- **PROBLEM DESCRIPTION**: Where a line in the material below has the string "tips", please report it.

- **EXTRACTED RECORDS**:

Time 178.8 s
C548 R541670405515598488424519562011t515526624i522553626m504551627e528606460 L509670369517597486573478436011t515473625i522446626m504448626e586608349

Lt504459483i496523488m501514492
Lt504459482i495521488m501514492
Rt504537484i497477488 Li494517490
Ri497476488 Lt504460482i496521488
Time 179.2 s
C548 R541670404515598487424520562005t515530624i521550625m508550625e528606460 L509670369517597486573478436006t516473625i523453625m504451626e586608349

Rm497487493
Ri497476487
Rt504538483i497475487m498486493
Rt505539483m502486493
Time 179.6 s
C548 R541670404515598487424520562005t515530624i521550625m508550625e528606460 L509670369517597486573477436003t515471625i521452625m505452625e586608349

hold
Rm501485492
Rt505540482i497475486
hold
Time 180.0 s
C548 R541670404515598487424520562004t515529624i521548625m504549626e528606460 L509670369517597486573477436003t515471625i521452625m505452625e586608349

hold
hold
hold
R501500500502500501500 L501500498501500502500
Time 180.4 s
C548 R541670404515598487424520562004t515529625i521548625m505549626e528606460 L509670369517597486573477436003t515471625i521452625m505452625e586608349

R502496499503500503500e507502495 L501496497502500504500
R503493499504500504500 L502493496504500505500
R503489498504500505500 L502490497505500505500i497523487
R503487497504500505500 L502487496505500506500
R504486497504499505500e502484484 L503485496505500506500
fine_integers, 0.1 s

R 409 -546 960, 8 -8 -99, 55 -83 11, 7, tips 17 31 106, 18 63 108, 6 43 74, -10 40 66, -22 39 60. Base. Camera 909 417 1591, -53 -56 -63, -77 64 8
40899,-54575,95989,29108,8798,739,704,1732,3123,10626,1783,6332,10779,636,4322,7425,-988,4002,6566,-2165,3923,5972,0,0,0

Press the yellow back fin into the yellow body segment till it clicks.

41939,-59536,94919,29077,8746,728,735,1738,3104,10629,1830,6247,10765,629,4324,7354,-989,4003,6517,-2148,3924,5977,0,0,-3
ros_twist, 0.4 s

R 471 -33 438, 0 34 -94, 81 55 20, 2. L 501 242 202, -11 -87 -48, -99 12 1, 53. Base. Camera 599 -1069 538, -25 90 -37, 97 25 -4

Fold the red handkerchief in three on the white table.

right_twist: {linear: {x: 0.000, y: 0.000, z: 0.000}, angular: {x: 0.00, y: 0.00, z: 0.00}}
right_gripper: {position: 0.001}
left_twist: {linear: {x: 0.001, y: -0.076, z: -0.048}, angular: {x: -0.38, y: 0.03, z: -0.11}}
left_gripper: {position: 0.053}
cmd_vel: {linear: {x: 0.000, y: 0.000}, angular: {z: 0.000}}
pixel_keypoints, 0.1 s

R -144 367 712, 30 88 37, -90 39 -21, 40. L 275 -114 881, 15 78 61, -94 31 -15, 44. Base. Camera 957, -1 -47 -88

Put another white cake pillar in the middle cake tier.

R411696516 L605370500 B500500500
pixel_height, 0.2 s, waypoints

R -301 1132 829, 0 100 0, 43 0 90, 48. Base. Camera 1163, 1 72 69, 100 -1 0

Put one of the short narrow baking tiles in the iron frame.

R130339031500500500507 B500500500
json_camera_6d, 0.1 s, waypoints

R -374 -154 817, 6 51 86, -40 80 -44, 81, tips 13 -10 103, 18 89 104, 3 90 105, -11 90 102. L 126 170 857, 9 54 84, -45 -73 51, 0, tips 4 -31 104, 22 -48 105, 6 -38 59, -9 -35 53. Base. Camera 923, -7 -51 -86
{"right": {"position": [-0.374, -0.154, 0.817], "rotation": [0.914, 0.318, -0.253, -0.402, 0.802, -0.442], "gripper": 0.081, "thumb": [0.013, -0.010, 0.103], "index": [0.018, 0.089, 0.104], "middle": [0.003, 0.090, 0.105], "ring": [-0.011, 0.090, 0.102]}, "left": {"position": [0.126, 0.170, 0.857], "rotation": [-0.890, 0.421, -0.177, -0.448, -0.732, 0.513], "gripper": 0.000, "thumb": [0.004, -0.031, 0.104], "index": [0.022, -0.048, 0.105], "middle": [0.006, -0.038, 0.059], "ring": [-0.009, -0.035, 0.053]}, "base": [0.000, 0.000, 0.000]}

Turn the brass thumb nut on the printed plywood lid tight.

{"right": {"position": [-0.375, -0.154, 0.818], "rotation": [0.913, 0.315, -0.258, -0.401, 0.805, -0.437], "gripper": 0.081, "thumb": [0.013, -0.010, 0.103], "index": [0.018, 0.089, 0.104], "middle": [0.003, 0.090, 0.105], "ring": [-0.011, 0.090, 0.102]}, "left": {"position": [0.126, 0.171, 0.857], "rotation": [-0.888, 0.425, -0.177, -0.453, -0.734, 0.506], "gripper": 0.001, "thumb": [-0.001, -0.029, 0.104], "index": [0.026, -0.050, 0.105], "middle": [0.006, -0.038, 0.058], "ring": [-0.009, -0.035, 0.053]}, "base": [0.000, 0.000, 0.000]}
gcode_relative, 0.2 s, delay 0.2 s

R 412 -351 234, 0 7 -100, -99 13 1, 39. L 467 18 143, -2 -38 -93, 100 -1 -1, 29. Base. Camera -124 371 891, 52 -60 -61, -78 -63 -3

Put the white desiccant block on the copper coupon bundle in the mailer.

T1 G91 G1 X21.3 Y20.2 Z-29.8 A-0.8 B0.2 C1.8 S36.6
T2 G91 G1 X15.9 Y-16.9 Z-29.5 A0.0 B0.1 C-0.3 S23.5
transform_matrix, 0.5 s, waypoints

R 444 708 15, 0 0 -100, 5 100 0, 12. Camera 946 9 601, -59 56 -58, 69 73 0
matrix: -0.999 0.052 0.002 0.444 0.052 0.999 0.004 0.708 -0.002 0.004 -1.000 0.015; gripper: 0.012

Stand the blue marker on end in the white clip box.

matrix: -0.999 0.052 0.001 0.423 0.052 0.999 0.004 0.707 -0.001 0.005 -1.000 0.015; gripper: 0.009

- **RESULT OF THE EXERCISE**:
R 409 -546 960, 8 -8 -99, 55 -83 11, 7, tips 17 31 106, 18 63 108, 6 43 74, -10 40 66, -22 39 60. Base. Camera 909 417 1591, -53 -56 -63, -77 64 8
R -374 -154 817, 6 51 86, -40 80 -44, 81, tips 13 -10 103, 18 89 104, 3 90 105, -11 90 102. L 126 170 857, 9 54 84, -45 -73 51, 0, tips 4 -31 104, 22 -48 105, 6 -38 59, -9 -35 53. Base. Camera 923, -7 -51 -86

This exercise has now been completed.